The first extension I installed was "Tab Sidebar" and I can't browse without it. Navigation buttons on thumbnails really changed my browsing, and I can't go back to the old way. I then had a problem with the tabbar reappearing (and stretching page content, taking precious vertical space) each and every time an other sidebar was opened (Bookmarks, History...). I discovered All-in-One Sidebar and MultiSidebar simultaneously and it really helped me out.
It now works very fine : I have a "stable" Tab Sidebar on the right of the screen, and a multitask sidebar on the left.
The right sidebar can be hidden or closed (only in the latter case is the normal tabbar opened)
The left sidebar can load various content : Bookmarks, Browsing History, Download Window, Extension Manager, Page's Information, Source Code, any web page, Error Console, Operator Sidebar, Scrapbook Sidebar.
Buttons have been placed all over the GUI with a special care for space usage and mouse moves optimization (eg : buttons that open a left sidebar are on the left ; personal bar is on the right (next to the Tab Sidebar))
Other extensions I like but I don't use :
Tree style tab : it's not compatible with Tab Sidebar so... I would have adopted it but I can't.
Multiple Tab Handeler : same thing...
GroovyNotes : I don't know that many geeks and it's a "social" extension so...
What I don't like about my Firefox's behavior.

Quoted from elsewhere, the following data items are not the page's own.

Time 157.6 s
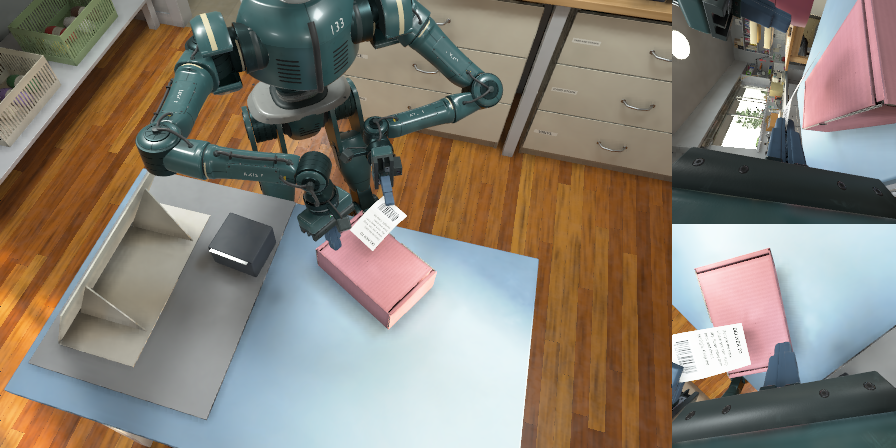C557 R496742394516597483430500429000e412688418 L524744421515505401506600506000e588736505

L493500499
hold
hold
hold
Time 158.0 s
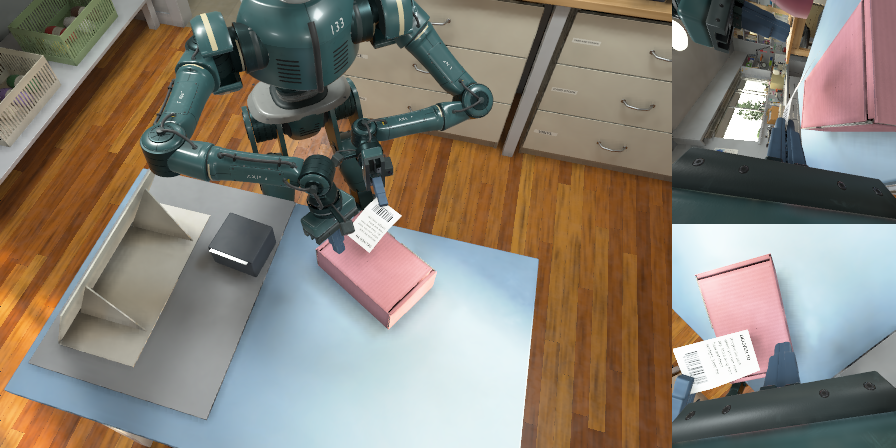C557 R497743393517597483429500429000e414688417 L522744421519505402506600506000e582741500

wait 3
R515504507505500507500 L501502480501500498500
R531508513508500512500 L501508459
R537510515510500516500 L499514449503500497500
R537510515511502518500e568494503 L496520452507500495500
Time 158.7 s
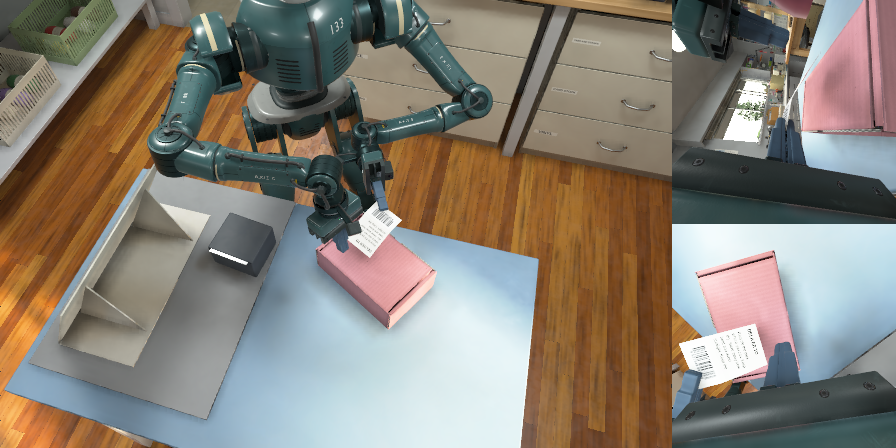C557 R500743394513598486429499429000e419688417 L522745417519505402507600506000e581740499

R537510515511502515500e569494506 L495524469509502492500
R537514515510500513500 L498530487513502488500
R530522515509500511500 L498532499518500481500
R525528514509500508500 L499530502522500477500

The main issue is it doesn't load multiple bookmarks in a new tab. For normal bookmarks it doesn't behave that way thanks to a userChrome.js script. I'll fix the script as soon as I'm able to write javascript.
There is also something that I would like to see in the next version of Firefox (or in an extension) : multi-arguments smart bookmarks. For now, smart bookmarks only have one argument. But I want a smart bookmark that translates words from a language to another. I created several bookmarks referring to the google translate tool but it would be great to have something like "translate fr en traduction" leading to the same page. Maybe an Ubiquitous command would be easier to code !
Firefox can really change your browsing ; and your browsing can change your Firefox.